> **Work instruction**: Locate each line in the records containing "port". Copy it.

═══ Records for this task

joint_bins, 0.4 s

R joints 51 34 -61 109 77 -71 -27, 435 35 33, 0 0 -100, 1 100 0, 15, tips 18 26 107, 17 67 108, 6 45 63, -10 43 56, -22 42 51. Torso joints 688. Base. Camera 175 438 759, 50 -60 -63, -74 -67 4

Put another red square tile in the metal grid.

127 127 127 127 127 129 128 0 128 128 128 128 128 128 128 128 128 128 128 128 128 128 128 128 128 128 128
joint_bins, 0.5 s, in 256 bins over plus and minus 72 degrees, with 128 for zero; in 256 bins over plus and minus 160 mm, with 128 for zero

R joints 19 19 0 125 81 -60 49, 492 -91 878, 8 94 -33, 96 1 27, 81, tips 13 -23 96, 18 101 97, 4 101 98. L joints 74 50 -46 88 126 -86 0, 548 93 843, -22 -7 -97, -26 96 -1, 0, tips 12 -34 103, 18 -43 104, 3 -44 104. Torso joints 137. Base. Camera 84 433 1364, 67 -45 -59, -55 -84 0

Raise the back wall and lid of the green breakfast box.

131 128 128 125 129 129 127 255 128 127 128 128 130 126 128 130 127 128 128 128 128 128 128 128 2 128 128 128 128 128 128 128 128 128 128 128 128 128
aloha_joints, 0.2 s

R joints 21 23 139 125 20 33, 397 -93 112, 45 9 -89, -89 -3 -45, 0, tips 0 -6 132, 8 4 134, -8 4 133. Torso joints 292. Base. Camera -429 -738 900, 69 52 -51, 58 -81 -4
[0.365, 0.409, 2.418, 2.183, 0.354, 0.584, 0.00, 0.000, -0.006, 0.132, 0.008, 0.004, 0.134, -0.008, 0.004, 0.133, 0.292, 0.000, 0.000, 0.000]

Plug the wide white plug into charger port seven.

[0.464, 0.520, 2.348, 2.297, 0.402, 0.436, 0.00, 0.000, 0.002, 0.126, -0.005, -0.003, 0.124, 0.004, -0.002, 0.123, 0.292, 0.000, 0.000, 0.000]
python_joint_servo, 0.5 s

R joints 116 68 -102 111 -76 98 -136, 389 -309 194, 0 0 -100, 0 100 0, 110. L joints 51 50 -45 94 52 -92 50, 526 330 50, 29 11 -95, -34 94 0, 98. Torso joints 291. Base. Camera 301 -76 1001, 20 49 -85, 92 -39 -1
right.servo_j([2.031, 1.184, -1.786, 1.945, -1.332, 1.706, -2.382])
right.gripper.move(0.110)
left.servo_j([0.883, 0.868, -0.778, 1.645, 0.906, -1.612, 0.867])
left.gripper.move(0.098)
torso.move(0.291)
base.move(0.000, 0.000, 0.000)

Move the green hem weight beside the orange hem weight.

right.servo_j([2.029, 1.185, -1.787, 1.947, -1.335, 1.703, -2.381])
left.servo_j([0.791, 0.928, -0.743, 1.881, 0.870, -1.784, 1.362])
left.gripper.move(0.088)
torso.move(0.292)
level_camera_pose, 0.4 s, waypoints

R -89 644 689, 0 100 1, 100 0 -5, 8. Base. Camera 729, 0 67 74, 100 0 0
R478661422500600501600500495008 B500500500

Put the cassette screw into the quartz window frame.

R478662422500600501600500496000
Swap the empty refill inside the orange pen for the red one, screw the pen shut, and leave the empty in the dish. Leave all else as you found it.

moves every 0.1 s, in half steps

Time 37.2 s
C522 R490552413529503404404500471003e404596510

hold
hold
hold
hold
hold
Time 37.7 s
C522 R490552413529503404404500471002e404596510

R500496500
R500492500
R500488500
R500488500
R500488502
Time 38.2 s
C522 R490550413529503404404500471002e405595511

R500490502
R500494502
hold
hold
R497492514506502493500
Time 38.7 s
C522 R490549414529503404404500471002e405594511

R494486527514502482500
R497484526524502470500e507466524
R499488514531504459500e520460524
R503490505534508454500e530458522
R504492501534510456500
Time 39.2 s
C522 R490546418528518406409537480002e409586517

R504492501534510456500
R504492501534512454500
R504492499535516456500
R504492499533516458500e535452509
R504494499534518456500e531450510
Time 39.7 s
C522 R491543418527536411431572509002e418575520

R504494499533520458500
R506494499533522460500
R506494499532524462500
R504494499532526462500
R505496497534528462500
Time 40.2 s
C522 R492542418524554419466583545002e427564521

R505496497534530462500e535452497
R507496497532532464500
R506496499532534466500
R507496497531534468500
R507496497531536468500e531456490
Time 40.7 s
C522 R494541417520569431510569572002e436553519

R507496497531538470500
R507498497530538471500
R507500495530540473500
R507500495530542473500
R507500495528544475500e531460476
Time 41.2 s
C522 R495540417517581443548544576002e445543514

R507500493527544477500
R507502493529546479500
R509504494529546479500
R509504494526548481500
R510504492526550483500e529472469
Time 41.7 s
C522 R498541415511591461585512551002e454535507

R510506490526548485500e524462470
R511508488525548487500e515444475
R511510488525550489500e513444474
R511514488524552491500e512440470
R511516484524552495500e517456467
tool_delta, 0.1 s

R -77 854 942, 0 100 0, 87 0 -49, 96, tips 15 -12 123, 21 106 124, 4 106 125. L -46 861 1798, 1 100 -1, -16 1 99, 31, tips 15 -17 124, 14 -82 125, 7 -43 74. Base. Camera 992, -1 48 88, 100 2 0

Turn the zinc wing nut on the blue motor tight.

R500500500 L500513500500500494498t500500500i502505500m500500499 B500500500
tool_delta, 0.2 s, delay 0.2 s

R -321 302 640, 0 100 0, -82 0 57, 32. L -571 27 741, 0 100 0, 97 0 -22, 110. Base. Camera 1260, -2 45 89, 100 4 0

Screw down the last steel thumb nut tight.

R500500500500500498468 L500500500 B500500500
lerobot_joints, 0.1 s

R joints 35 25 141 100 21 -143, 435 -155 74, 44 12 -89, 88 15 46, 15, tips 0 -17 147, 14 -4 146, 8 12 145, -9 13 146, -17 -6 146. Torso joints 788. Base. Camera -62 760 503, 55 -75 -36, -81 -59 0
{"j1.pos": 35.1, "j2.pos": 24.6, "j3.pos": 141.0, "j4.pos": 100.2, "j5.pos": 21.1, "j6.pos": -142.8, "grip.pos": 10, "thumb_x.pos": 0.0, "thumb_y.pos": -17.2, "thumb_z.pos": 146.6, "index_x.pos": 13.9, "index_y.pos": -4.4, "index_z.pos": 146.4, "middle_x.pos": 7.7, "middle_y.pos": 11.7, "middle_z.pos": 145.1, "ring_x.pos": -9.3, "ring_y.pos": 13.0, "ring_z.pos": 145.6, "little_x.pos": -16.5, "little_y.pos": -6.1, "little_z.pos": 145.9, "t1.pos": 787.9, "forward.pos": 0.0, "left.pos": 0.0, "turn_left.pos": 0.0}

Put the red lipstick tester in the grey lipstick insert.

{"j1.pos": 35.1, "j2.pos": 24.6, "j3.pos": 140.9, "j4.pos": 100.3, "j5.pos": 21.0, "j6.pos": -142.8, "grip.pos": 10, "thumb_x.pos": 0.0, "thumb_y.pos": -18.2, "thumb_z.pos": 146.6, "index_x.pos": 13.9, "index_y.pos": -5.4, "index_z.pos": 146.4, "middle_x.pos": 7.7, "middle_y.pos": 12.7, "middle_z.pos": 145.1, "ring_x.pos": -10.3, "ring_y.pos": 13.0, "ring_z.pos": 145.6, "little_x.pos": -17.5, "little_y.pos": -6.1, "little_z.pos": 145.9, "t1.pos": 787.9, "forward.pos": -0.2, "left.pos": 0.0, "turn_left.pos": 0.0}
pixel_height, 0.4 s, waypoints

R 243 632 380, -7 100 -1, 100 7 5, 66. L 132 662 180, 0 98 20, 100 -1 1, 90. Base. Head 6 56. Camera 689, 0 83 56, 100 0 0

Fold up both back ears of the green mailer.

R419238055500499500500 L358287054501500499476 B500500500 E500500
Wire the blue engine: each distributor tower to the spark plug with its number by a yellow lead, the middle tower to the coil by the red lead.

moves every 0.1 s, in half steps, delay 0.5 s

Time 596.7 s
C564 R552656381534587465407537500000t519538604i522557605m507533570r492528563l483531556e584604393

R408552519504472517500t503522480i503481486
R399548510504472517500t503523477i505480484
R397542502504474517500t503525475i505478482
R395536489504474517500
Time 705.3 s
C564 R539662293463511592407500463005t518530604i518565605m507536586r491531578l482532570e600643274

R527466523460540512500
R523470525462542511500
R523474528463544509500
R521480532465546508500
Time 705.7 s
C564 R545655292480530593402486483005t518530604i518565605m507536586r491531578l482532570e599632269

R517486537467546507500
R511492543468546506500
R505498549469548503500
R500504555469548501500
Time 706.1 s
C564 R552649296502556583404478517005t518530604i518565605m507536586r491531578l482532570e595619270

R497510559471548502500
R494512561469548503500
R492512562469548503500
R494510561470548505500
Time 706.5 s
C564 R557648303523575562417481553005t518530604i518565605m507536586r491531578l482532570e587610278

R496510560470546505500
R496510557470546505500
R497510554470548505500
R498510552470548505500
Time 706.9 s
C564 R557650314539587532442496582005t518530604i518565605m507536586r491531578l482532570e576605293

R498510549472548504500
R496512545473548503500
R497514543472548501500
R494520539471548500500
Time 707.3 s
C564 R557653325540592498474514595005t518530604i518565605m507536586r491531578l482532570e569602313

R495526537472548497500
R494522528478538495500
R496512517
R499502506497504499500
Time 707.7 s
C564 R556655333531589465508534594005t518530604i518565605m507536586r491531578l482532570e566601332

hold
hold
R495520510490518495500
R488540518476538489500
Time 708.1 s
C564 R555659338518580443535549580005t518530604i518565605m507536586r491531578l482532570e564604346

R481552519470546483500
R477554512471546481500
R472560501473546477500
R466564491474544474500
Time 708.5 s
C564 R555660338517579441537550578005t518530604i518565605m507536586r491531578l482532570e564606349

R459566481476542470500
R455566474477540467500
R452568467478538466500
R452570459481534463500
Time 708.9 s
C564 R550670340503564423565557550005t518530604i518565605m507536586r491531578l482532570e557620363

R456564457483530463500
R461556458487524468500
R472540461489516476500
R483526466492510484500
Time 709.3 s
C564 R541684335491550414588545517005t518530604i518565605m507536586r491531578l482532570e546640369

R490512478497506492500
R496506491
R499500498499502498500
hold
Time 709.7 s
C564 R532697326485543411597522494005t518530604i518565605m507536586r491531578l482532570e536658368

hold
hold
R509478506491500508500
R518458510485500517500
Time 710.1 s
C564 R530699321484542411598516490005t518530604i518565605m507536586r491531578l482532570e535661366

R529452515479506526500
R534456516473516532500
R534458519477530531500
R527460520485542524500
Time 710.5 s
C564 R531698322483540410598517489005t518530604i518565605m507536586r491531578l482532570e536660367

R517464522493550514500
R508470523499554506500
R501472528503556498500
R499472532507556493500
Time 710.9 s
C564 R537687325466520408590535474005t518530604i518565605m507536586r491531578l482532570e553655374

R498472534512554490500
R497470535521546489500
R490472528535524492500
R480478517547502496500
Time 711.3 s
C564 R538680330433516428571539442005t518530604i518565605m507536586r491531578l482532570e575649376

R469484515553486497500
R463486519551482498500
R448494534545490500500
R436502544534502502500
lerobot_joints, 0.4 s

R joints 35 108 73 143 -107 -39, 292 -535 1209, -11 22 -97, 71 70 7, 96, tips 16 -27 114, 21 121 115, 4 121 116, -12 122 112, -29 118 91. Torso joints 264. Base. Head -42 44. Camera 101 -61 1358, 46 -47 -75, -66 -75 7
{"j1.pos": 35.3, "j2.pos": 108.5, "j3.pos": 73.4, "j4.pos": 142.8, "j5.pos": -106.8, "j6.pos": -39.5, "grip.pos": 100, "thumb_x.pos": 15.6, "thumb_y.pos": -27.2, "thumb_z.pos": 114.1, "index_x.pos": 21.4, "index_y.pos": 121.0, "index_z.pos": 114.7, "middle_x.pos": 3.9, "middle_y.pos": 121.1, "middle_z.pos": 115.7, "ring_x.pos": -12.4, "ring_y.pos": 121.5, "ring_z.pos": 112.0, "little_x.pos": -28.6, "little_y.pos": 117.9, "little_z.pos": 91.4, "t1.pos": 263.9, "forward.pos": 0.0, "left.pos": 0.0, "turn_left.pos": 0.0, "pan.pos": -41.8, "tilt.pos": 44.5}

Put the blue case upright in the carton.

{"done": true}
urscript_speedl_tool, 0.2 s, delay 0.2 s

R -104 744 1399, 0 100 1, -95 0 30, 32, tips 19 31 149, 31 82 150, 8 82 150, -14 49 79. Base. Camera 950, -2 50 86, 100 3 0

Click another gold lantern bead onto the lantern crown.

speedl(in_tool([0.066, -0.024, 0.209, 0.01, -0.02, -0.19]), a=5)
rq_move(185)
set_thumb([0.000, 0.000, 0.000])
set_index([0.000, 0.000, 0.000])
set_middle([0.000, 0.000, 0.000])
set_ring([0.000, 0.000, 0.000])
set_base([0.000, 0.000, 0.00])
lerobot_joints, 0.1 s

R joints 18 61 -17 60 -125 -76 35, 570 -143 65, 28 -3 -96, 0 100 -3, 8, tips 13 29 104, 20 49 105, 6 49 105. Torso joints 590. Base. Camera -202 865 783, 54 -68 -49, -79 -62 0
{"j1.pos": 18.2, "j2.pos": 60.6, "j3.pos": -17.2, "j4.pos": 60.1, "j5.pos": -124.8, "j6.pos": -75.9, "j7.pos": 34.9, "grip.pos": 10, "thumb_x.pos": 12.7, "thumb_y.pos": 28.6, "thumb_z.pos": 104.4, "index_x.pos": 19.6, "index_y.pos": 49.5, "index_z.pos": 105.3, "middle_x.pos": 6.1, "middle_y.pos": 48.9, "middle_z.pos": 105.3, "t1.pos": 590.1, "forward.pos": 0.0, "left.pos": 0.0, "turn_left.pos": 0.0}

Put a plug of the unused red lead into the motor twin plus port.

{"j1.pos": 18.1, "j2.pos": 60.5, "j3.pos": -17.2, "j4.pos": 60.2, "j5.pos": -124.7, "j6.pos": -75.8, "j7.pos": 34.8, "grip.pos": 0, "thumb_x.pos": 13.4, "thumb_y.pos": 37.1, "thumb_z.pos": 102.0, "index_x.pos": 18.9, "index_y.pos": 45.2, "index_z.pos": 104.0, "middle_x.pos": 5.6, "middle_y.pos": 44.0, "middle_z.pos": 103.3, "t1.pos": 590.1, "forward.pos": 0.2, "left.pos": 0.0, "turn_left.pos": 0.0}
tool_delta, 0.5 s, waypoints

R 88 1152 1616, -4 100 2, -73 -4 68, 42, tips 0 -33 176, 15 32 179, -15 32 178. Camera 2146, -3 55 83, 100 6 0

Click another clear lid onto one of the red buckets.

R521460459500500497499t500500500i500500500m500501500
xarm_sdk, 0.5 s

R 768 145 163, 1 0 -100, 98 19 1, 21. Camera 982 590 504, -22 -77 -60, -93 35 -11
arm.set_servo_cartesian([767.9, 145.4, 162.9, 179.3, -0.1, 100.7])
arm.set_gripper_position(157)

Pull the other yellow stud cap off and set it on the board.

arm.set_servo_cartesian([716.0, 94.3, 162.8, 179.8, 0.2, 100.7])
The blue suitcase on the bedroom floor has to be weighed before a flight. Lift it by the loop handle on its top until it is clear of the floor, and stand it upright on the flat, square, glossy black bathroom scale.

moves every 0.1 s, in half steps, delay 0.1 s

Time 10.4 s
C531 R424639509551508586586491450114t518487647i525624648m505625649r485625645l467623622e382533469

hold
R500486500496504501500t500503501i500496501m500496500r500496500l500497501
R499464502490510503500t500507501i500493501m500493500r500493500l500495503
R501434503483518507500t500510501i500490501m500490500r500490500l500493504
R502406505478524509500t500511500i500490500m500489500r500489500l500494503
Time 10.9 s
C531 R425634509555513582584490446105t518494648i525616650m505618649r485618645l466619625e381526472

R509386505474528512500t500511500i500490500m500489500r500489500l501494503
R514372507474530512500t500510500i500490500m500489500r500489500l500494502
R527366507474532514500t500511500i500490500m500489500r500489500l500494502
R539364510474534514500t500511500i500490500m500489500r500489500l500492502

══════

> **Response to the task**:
Plug the wide white plug into charger port seven.
Put a plug of the unused red lead into the motor twin plus port.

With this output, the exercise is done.